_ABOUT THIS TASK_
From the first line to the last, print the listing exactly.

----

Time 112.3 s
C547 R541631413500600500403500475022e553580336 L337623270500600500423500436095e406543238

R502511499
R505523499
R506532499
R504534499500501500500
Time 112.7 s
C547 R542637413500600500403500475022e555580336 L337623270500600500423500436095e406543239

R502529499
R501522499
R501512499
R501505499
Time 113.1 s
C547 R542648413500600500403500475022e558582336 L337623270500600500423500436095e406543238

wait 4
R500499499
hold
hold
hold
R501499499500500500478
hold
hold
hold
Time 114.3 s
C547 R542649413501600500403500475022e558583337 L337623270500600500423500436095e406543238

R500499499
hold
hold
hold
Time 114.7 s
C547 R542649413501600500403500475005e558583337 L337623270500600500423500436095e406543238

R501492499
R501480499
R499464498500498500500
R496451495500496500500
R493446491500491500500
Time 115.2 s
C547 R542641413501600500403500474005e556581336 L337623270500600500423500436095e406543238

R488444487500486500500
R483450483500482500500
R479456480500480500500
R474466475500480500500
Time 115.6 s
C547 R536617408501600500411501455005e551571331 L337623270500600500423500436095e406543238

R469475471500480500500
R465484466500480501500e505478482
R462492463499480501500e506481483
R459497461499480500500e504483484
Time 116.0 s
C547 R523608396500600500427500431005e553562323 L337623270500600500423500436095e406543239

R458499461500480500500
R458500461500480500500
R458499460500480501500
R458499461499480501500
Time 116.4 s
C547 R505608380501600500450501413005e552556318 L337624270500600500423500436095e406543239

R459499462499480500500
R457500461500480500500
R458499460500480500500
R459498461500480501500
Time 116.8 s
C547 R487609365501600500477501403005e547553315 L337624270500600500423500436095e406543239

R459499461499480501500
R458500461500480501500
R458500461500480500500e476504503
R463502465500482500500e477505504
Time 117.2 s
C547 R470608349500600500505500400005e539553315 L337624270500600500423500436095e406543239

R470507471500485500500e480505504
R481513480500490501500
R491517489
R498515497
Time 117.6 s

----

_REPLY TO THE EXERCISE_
Time 112.3 s
C547 R541631413500600500403500475022e553580336 L337623270500600500423500436095e406543238

R502511499
R505523499
R506532499
R504534499500501500500
Time 112.7 s
C547 R542637413500600500403500475022e555580336 L337623270500600500423500436095e406543239

R502529499
R501522499
R501512499
R501505499
Time 113.1 s
C547 R542648413500600500403500475022e558582336 L337623270500600500423500436095e406543238

wait 4
R500499499
hold
hold
hold
R501499499500500500478
hold
hold
hold
Time 114.3 s
C547 R542649413501600500403500475022e558583337 L337623270500600500423500436095e406543238

R500499499
hold
hold
hold
Time 114.7 s
C547 R542649413501600500403500475005e558583337 L337623270500600500423500436095e406543238

R501492499
R501480499
R499464498500498500500
R496451495500496500500
R493446491500491500500
Time 115.2 s
C547 R542641413501600500403500474005e556581336 L337623270500600500423500436095e406543238

R488444487500486500500
R483450483500482500500
R479456480500480500500
R474466475500480500500
Time 115.6 s
C547 R536617408501600500411501455005e551571331 L337623270500600500423500436095e406543238

R469475471500480500500
R465484466500480501500e505478482
R462492463499480501500e506481483
R459497461499480500500e504483484
Time 116.0 s
C547 R523608396500600500427500431005e553562323 L337623270500600500423500436095e406543239

R458499461500480500500
R458500461500480500500
R458499460500480501500
R458499461499480501500
Time 116.4 s
C547 R505608380501600500450501413005e552556318 L337624270500600500423500436095e406543239

R459499462499480500500
R457500461500480500500
R458499460500480500500
R459498461500480501500
Time 116.8 s
C547 R487609365501600500477501403005e547553315 L337624270500600500423500436095e406543239

R459499461499480501500
R458500461500480501500
R458500461500480500500e476504503
R463502465500482500500e477505504
Time 117.2 s
C547 R470608349500600500505500400005e539553315 L337624270500600500423500436095e406543239

R470507471500485500500e480505504
R481513480500490501500
R491517489
R498515497
Time 117.6 s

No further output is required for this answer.